Le tigre dans le moteur va bientôt s’éteindre. Chez Alpine, marque du groupe Renault à la pointe de l’innovation sportive, le dernier CSE du 23 juillet a scellé la fin d’une époque. Celle du développement et de la production des blocs-moteurs pour les formules 1 sur le site Alpine Racing de Viry-Châtillon (Essonne). Ces derniers seraient désormais achetés à Mercedes pour la saison 2026. Si l’annonce a fait l’effet d’une déflagration, c’est qu’un moteur avait déjà été développé en interne pour cette même saison de course.
« Ça a été très brutal, déplore Karine Dubreucq, déléguée syndicale CGT sur place. On va passer à la trappe un moteur qui s’annonçait très prometteur et détruire un fleuron de l’industrie française. Tout ça pour faire 100 millions d’euros d’économies et mener une guerre d’ego. »
Comme le précise Thomas Ouvrard, délégué syndical CGT du groupe au losange, « l’écurie Alpine avait fini l’année 2023 en sixième position du classement de formule 1, mais on ne pensait pas qu’une telle décision serait prise ! Le constructeur ne veut visiblement plus financer la recherche et développement sur ses propres moteurs ».
La profitabilité préférée au savoir faire
Pourtant, les voyants de Renault pour le premier trimestre 2024 sont globalement au vert. Si le résultat net est en baisse, la marge opérationnelle atteint un nouveau record, passant de 7,6 % il y a un an à 8,1 %, soit une hausse de 0,5 %. Pour sa griffe sportive, née à Dieppe en 1955, les ambitions sont encore plus élevées : le constructeur vise une marge opérationnelle supérieure à 10 % et la rentabilité en 2026. « On continue de privilégier la profitabilité sur le volume et de remplir les poches des actionnaires », analyse Richard Gentil, administrateur salarié CGT chez Renault.
Ces derniers mois, les changements de tête se sont multipliés chez Alpine avec des doutes sur la stratégie. « L’arrivée de Flavio Briatore (ancien patron de Renault F1 lors des titres mondiaux en 2005 et 2006 puis reconnu coupable de tricherie – NDLR) en tant que conseiller exécutif a été contestée et a accéléré certains mouvements », pointe David Leblond-Maro, délégué syndical adjoint CGT groupe.

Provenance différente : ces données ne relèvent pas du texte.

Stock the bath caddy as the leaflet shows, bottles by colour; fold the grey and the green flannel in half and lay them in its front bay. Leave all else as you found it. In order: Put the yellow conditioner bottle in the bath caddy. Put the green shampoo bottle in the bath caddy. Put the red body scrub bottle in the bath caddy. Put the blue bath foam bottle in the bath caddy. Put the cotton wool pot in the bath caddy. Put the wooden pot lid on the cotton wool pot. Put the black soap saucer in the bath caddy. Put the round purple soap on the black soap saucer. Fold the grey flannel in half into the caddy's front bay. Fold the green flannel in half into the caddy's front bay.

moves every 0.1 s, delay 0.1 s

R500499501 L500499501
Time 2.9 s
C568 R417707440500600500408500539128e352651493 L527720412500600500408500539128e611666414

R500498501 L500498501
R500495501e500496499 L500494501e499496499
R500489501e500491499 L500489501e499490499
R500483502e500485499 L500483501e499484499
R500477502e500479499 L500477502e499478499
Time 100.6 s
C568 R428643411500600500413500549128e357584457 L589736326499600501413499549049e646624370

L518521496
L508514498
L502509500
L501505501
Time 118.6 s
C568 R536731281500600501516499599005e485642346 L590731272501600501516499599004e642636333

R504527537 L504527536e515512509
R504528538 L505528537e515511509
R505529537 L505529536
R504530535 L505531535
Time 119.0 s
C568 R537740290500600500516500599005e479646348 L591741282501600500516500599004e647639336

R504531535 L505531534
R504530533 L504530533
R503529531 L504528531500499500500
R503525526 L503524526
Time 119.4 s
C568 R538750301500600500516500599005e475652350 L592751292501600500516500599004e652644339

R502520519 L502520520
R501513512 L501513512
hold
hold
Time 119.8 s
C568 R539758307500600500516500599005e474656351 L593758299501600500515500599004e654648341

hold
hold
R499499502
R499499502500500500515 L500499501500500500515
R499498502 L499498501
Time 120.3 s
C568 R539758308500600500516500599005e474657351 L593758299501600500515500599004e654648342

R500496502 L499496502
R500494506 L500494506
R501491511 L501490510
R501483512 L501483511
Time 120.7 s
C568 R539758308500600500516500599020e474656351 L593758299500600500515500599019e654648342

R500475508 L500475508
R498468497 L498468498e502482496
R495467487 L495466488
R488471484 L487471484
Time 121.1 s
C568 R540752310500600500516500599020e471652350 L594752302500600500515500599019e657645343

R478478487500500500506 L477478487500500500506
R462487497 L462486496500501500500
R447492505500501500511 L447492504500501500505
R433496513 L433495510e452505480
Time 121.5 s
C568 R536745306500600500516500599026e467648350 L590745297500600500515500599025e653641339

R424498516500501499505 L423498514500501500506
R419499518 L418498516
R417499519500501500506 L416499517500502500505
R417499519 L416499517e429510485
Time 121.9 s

Depuis sa création, la marque automobile a eu plusieurs vies. Au-delà de sa propre écurie, Alpine Renault a également conçu et équipé les moteurs des monoplaces de Red Bull, Ferrari, Ford ou encore Mercedes, depuis 1977, dont douze ont été championnes du monde.
Pour les 350 salariés basés à Viry-Châtillon, dont une majorité d’ingénieurs passionnés par la recherche d’excellence et soucieux de continuer à écrire cette histoire, l’incertitude tourne en boucle. La direction promet que le site sera transformé en pôle de haute technologie sur les moteurs à hydrogène et électriques à haute densité de puissance pour accompagner l’évolution des voitures de sport routier d’Alpine.
« On a demandé une expertise pour voir si leur projet est viable et financé, explique Karine Dubreucq. Nous ne rendrons donc pas d’avis au prochain CSE du 30 juillet. Contrairement à ce que la direction affirme, on leur a déjà prouvé par A + B que leur plan n’aurait pas la capacité de répondre au maintien de 100 % des emplois… On nous dit qu’on va travailler pour le Paris-Dakar, c’est super ! Mais ici les gens ne vivent et ne vibrent que pour la F1. Une cellule psychologique a été mise en place. Les salariés sont tellement surengagés dans le travail qu’ils sont dans un état pas possible. »
D’autant que les récentes reconversions de métiers au sein de Renault accentuent les doutes. « Chez Alpine, les ingénieurs ne vont pas pouvoir se spécialiser comme ça du jour au lendemain, poursuit Thomas Ouvrard. On s’inquiète aussi pour la sous-traitance (plus de 150 prestataires travaillent sur ces moteurs – NDLR). Sur les sites Renault qui sont passés des moteurs thermiques à ceux électriques comme Douai ou Maubeuge, ça a été compliqué. Il y a eu une baisse de l’emploi. Au niveau logistique, par exemple, car ce type de moteurs a beaucoup moins de pièces référencées. » De son côté, le groupe n’a toujours pas communiqué officiellement sur cet arrêt.